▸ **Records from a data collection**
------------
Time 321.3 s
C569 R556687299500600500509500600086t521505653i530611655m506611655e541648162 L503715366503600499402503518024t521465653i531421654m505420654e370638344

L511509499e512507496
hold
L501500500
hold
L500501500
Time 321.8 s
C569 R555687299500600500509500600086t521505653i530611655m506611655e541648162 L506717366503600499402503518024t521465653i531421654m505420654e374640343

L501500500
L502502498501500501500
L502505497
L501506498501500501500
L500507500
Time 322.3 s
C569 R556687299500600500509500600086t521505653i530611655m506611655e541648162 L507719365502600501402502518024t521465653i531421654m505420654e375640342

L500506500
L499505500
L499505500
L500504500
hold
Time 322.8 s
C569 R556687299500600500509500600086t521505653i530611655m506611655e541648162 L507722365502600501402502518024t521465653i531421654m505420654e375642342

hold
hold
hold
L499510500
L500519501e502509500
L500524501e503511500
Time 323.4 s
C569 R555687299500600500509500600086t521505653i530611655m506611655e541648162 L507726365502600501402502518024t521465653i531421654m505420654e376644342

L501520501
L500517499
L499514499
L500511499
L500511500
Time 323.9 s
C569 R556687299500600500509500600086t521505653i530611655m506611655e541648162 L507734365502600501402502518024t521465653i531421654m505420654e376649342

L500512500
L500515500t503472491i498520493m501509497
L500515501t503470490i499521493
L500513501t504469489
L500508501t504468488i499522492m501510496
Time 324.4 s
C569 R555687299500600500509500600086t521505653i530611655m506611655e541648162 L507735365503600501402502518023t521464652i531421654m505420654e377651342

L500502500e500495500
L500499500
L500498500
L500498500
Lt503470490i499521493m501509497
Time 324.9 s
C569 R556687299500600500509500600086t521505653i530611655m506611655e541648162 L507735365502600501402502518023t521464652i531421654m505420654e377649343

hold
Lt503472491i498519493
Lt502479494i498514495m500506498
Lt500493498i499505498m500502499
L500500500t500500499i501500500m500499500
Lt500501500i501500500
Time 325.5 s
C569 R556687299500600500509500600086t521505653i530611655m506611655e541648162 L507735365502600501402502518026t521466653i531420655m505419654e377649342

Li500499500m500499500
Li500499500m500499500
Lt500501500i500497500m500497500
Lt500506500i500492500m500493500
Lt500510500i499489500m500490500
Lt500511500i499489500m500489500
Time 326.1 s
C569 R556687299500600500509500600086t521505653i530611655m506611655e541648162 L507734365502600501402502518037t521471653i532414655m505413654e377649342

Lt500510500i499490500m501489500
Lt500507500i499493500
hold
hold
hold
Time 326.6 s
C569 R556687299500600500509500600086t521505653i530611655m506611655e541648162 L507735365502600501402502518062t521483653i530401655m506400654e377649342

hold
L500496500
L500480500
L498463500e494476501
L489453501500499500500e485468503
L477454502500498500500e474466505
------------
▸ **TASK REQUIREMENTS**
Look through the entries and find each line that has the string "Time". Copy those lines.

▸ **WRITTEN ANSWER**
Time 321.3 s
Time 321.8 s
Time 322.3 s
Time 322.8 s
Time 323.4 s
Time 323.9 s
Time 324.4 s
Time 324.9 s
Time 325.5 s
Time 326.1 s
Time 326.6 s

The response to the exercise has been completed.